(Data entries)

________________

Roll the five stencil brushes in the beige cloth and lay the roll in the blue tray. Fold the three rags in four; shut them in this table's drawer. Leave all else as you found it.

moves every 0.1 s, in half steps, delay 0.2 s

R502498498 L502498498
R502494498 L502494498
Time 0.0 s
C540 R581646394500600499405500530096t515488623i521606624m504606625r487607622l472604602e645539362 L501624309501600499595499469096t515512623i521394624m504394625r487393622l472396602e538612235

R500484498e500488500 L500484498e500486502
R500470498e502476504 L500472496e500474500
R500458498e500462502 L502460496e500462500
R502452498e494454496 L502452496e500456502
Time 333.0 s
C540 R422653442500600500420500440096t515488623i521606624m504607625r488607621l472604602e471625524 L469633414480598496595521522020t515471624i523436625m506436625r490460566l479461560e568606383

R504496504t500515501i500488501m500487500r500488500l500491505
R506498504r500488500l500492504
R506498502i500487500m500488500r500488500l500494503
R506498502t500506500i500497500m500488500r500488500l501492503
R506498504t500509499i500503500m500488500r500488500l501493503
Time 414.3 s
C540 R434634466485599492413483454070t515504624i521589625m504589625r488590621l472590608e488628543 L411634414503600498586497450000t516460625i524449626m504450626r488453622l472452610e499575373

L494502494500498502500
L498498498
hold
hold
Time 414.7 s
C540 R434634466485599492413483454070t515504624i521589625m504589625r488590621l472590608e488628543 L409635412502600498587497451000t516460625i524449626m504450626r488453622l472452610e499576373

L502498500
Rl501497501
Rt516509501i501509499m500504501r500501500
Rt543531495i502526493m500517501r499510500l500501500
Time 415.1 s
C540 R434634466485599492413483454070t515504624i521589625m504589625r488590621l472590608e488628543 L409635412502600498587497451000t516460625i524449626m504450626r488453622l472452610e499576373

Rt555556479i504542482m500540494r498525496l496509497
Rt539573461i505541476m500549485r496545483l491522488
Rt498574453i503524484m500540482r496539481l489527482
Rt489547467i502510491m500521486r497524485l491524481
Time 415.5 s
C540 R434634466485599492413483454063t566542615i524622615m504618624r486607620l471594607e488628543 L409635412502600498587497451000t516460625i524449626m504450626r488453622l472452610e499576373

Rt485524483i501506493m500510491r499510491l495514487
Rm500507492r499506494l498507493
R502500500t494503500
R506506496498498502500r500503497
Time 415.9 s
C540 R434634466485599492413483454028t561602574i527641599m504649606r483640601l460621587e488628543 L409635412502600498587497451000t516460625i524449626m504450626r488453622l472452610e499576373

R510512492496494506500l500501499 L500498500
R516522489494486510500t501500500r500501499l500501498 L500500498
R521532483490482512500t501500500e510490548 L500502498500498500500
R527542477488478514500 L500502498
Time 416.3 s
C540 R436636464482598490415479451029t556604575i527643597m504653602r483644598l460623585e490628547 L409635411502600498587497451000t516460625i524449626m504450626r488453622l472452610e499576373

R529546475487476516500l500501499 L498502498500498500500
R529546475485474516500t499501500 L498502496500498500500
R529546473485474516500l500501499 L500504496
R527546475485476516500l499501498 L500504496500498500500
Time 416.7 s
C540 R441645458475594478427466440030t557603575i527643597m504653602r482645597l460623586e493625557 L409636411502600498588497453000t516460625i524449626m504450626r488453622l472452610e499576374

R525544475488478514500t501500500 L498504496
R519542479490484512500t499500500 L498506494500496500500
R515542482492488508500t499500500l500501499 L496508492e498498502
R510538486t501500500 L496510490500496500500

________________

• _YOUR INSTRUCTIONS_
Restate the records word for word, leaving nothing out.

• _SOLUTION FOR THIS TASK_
Roll the five stencil brushes in the beige cloth and lay the roll in the blue tray. Fold the three rags in four; shut them in this table's drawer. Leave all else as you found it.

moves every 0.1 s, in half steps, delay 0.2 s

R502498498 L502498498
R502494498 L502494498
Time 0.0 s
C540 R581646394500600499405500530096t515488623i521606624m504606625r487607622l472604602e645539362 L501624309501600499595499469096t515512623i521394624m504394625r487393622l472396602e538612235

R500484498e500488500 L500484498e500486502
R500470498e502476504 L500472496e500474500
R500458498e500462502 L502460496e500462500
R502452498e494454496 L502452496e500456502
Time 333.0 s
C540 R422653442500600500420500440096t515488623i521606624m504607625r488607621l472604602e471625524 L469633414480598496595521522020t515471624i523436625m506436625r490460566l479461560e568606383

R504496504t500515501i500488501m500487500r500488500l500491505
R506498504r500488500l500492504
R506498502i500487500m500488500r500488500l500494503
R506498502t500506500i500497500m500488500r500488500l501492503
R506498504t500509499i500503500m500488500r500488500l501493503
Time 414.3 s
C540 R434634466485599492413483454070t515504624i521589625m504589625r488590621l472590608e488628543 L411634414503600498586497450000t516460625i524449626m504450626r488453622l472452610e499575373

L494502494500498502500
L498498498
hold
hold
Time 414.7 s
C540 R434634466485599492413483454070t515504624i521589625m504589625r488590621l472590608e488628543 L409635412502600498587497451000t516460625i524449626m504450626r488453622l472452610e499576373

L502498500
Rl501497501
Rt516509501i501509499m500504501r500501500
Rt543531495i502526493m500517501r499510500l500501500
Time 415.1 s
C540 R434634466485599492413483454070t515504624i521589625m504589625r488590621l472590608e488628543 L409635412502600498587497451000t516460625i524449626m504450626r488453622l472452610e499576373

Rt555556479i504542482m500540494r498525496l496509497
Rt539573461i505541476m500549485r496545483l491522488
Rt498574453i503524484m500540482r496539481l489527482
Rt489547467i502510491m500521486r497524485l491524481
Time 415.5 s
C540 R434634466485599492413483454063t566542615i524622615m504618624r486607620l471594607e488628543 L409635412502600498587497451000t516460625i524449626m504450626r488453622l472452610e499576373

Rt485524483i501506493m500510491r499510491l495514487
Rm500507492r499506494l498507493
R502500500t494503500
R506506496498498502500r500503497
Time 415.9 s
C540 R434634466485599492413483454028t561602574i527641599m504649606r483640601l460621587e488628543 L409635412502600498587497451000t516460625i524449626m504450626r488453622l472452610e499576373

R510512492496494506500l500501499 L500498500
R516522489494486510500t501500500r500501499l500501498 L500500498
R521532483490482512500t501500500e510490548 L500502498500498500500
R527542477488478514500 L500502498
Time 416.3 s
C540 R436636464482598490415479451029t556604575i527643597m504653602r483644598l460623585e490628547 L409635411502600498587497451000t516460625i524449626m504450626r488453622l472452610e499576373

R529546475487476516500l500501499 L498502498500498500500
R529546475485474516500t499501500 L498502496500498500500
R529546473485474516500l500501499 L500504496
R527546475485476516500l499501498 L500504496500498500500
Time 416.7 s
C540 R441645458475594478427466440030t557603575i527643597m504653602r482645597l460623586e493625557 L409636411502600498588497453000t516460625i524449626m504450626r488453622l472452610e499576374

R525544475488478514500t501500500 L498504496
R519542479490484512500t499500500 L498506494500496500500
R515542482492488508500t499500500l500501499 L496508492e498498502
R510538486t501500500 L496510490500496500500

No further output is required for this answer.